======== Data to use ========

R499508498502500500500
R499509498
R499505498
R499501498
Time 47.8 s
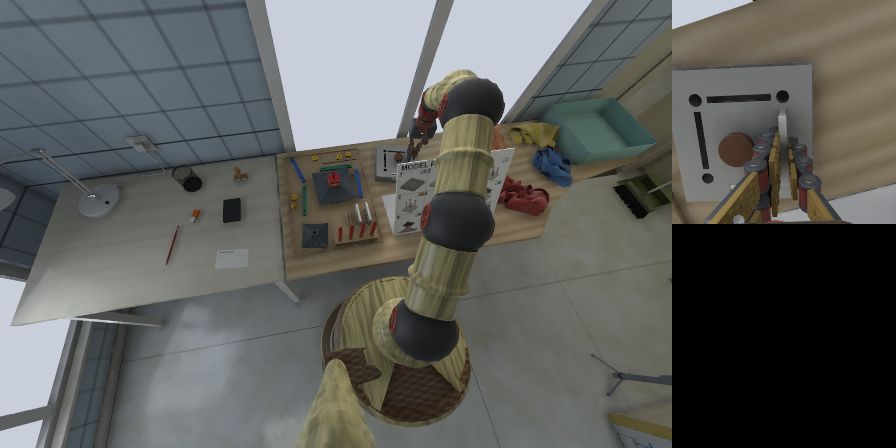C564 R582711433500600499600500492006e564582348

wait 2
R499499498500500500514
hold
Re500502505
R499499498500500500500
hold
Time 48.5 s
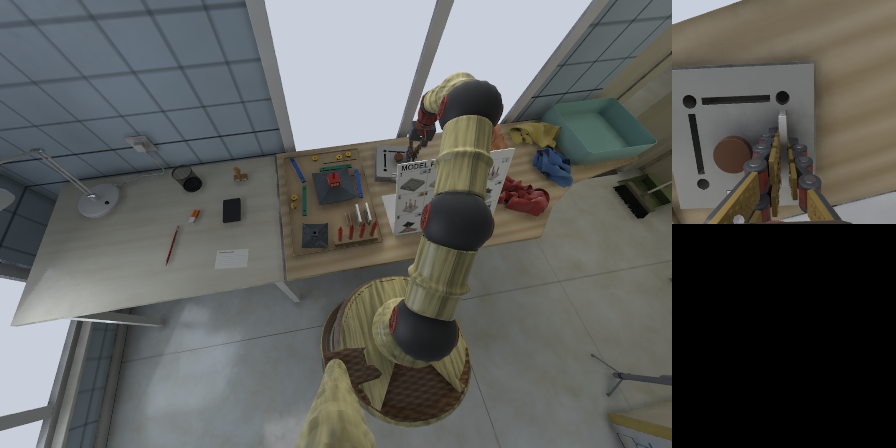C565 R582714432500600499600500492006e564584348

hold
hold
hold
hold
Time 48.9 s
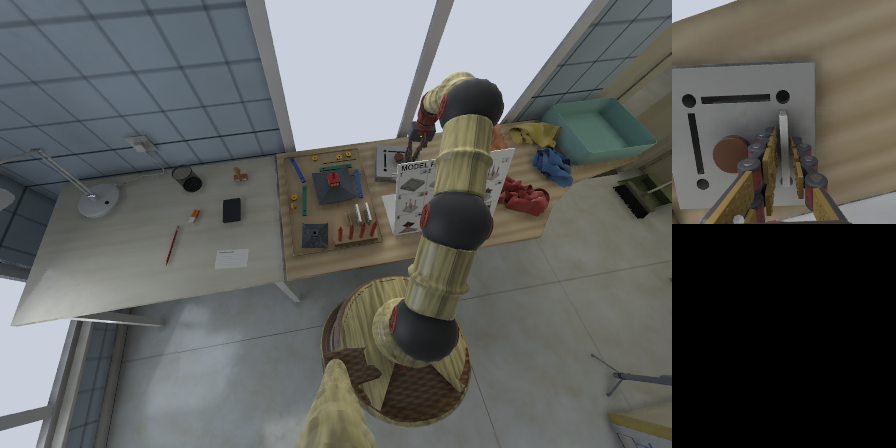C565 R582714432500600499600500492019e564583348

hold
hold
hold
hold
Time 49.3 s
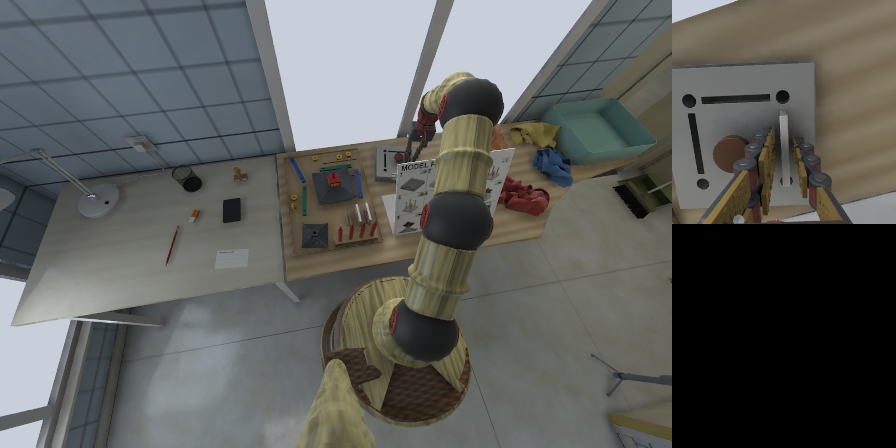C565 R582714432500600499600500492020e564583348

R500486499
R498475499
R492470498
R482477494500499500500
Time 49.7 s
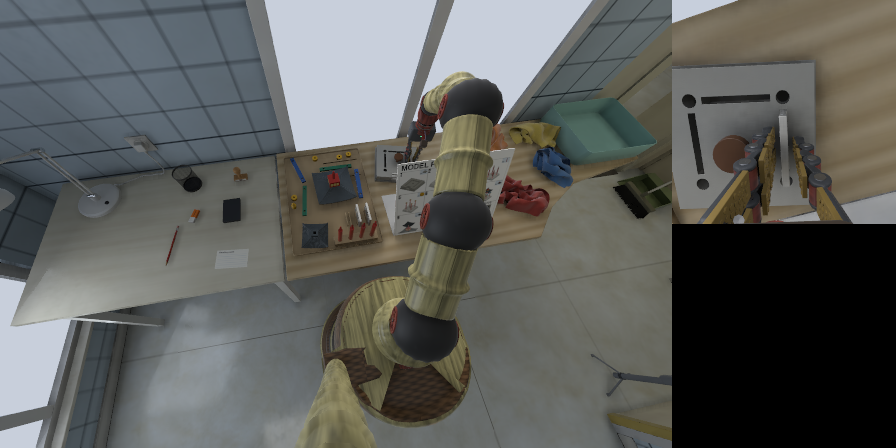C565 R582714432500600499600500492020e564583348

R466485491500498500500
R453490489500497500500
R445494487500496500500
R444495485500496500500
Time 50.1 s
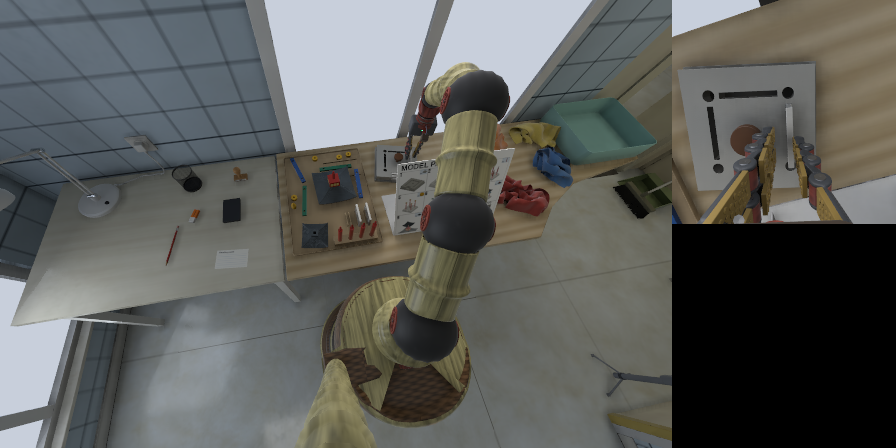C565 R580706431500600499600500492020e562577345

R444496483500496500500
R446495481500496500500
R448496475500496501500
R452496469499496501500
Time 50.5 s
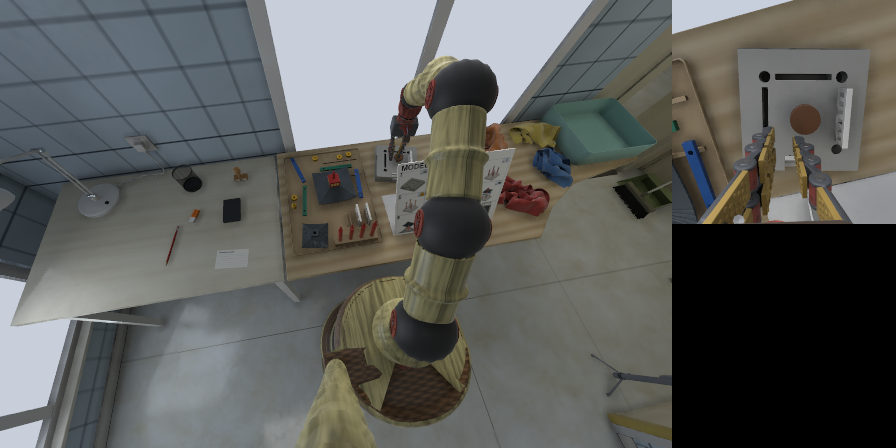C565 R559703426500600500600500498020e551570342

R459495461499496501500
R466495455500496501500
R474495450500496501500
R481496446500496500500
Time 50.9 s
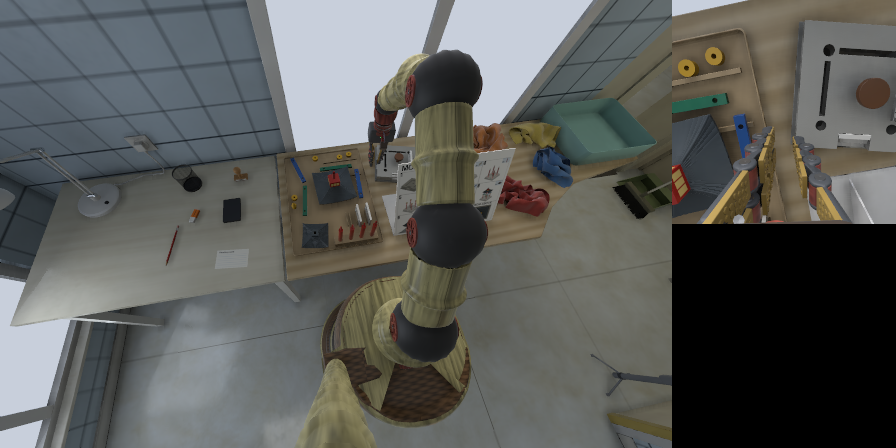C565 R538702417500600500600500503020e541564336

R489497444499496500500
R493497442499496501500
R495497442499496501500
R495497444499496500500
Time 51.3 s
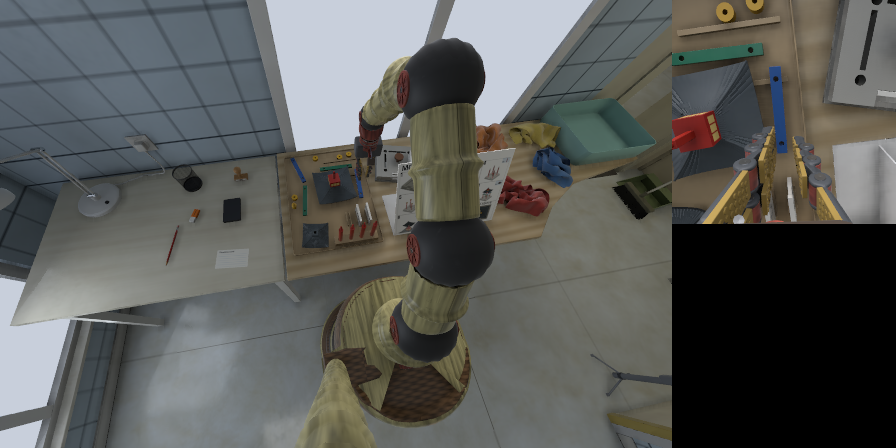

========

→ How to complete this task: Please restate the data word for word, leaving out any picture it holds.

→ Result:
R499508498502500500500
R499509498
R499505498
R499501498
Time 47.8 s
C564 R582711433500600499600500492006e564582348

wait 2
R499499498500500500514
hold
Re500502505
R499499498500500500500
hold
Time 48.5 s
C565 R582714432500600499600500492006e564584348

hold
hold
hold
hold
Time 48.9 s
C565 R582714432500600499600500492019e564583348

hold
hold
hold
hold
Time 49.3 s
C565 R582714432500600499600500492020e564583348

R500486499
R498475499
R492470498
R482477494500499500500
Time 49.7 s
C565 R582714432500600499600500492020e564583348

R466485491500498500500
R453490489500497500500
R445494487500496500500
R444495485500496500500
Time 50.1 s
C565 R580706431500600499600500492020e562577345

R444496483500496500500
R446495481500496500500
R448496475500496501500
R452496469499496501500
Time 50.5 s
C565 R559703426500600500600500498020e551570342

R459495461499496501500
R466495455500496501500
R474495450500496501500
R481496446500496500500
Time 50.9 s
C565 R538702417500600500600500503020e541564336

R489497444499496500500
R493497442499496501500
R495497442499496501500
R495497444499496500500
Time 51.3 s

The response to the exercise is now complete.